Moved from PaulGraham:
Paul Graham seems to think that databases are of little use because they were not helpful in his successful e-stores project. I agree that databases may not shine in such an environment because each store is mostly independent from another. Saving strings of Lisp lists is plenty sufficient in such an environment. There is no need for significant or complex cross-store queries, etc. I think this has misled Paul about the uses and possibilities of databases in other business environments, where such independence is less common.
Using EssExpressions as a replacement for a database strikes me as the same sort of folly as using ExtensibleMarkupLanguage (more specifically, files written in the aforementioned formats) as a database. And which XML proponents (some of 'em) are roundly abused for in XmlIsaPoorCopyOfEssExpressions
Both "replacing the database with S-Expressions" and "... with XML" betray a fundamental misunderstanding what a database is for; it's not just a data store.
You do not need a database in every application.

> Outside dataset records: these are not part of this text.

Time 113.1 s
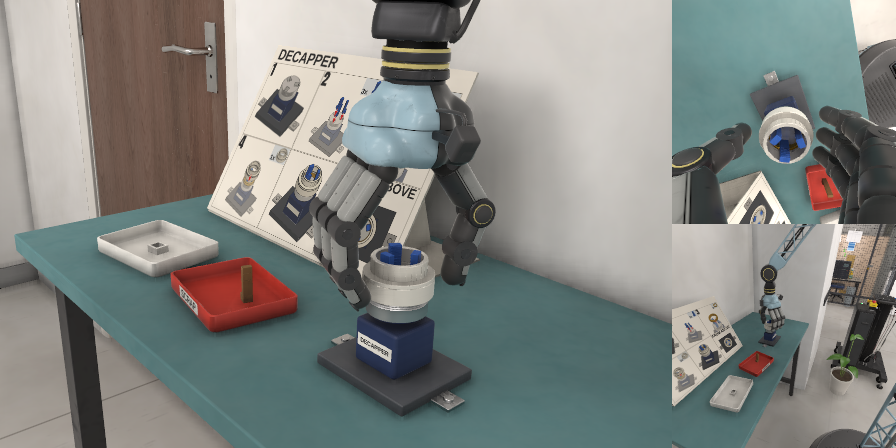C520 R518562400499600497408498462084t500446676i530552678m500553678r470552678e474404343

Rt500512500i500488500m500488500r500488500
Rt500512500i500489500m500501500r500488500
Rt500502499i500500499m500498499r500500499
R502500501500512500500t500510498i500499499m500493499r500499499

Move over it.
For performance reasons, that may be one case where the advantages of databases would not be readily realized. Each individual customer (store owner account) is probably not going to need different complex, changing queries. A simple to-spreadsheet-like dump is probably sufficient. If they grow too large for click-and-play e-stores, then they would probably just create a new website of their own or use more sophisticated store management software from higher-end vendors like IBM. I don't think Yahoo intends their individual e-stores accounts to scale all the way up to Walmart-like size on a regular basis and most of them are indeed niche markets with rarely more than 100 products. It would be an unacceptable performance and complexity penalty to cater to the big stores, less than one percent of their market. I am generally pro-database because of the flexibility and growth potential they offer, but in this specific case, Paul seems to be right. --top
Perhaps, I don't know enough about the e-stores application to make a fully-informed comment with regards to whether or not this was a good architectural decision. If the application never requires concurrent access to the data store, the application takes care of data integrity, and good backup policies are implemented and executed; this might well be a reasonable decision.
Perhaps in the future Paul may had worry about targeting bigger stores, but worrying about that early on is too much against YagNi and FutureDiscounting in my opinion. It is like worrying about where you are going to park your Yacht before you can even afford your first employee.

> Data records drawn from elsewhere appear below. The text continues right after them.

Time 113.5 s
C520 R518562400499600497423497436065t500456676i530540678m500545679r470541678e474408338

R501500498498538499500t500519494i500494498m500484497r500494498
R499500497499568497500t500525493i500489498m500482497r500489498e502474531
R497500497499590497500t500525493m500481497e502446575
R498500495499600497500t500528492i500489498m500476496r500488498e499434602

Here is one of the larger Yahoo's Store customers: http://store.yahoo.com/nasa/ As you can see, they have probably around 300 or so items. I have not seen any that have a thousand or more items.
I have encountered a similar need pattern in other projects (which I can't give specifics on yet, so will use the store example, but perhaps a more traditional store). There may be a lot of "local" activity, but also shared activity. For performance reasons some partitioning may be in order. Thus, it makes sense to partition by location. For the sake of discussion, lets assume that one set of entities tend to be location-specific and another set shared.
For example, the store product catalog may be central. However, individual store sales could perhaps be stored locally. Each store or store region would have it's own Sales table. But they would not have different names. Thus, the app developer does not have to worry about which store they are programming for. If they later combine them into one central Sales table, nothing would change in the app code.
In theory one can partition the database into the shared portion and the local portion to help distribute the work-load. Ideally it would be transparent to the application developer so that the app could be later centralized if needed without code rework. They may not have to know or care if a table is physically local or at a central place. I can see some complications in generating unique record IDs however, if there are no decent domain keys. ID generation may involve algorithms that put location-specific info into the keys. For example, each location may be assigned a range of ID values and new IDs are generated within that range per location. Thus, there would never be an ID collision. The ID generation could be setup as an INSERT trigger so that app developers don't have to worry or care about how IDs are generated (which is generally the case with INSERT anyhow for non-domain keys).
If the central office wants to do a query that searches or sums across multiple locations, then internally the database could do an internal UNION of the tables, such as the Sales table. I believe the BigIron RDBMS have this capability, but I have not implemented it myself. I may have used it without ever knowing it, which is how it should be to an app developer. Any war stories out there?
Again, from the perspective of the database user (SQL), the virtual table looks just like a single table. Nothing should change from an SQL perspective if the tables are later merged and the processing centralized. The primary keys should not collide due to the range trick above.
The only hint that something is different from SQL's view in a distributed setting would be if someone tried to query another store's Sales table and get no results. I suppose the "internal union" trick could be applied for each location, but that may result in performance problems as every Sales table query may search every store's instance of the Sales table. We assume that only the central office would want this feature on anyhow. There is little reason for store A's manager to snoop into store B's sales records. Special user settings may perhaps allow the consolidated ("internal union") view from stores in special cases.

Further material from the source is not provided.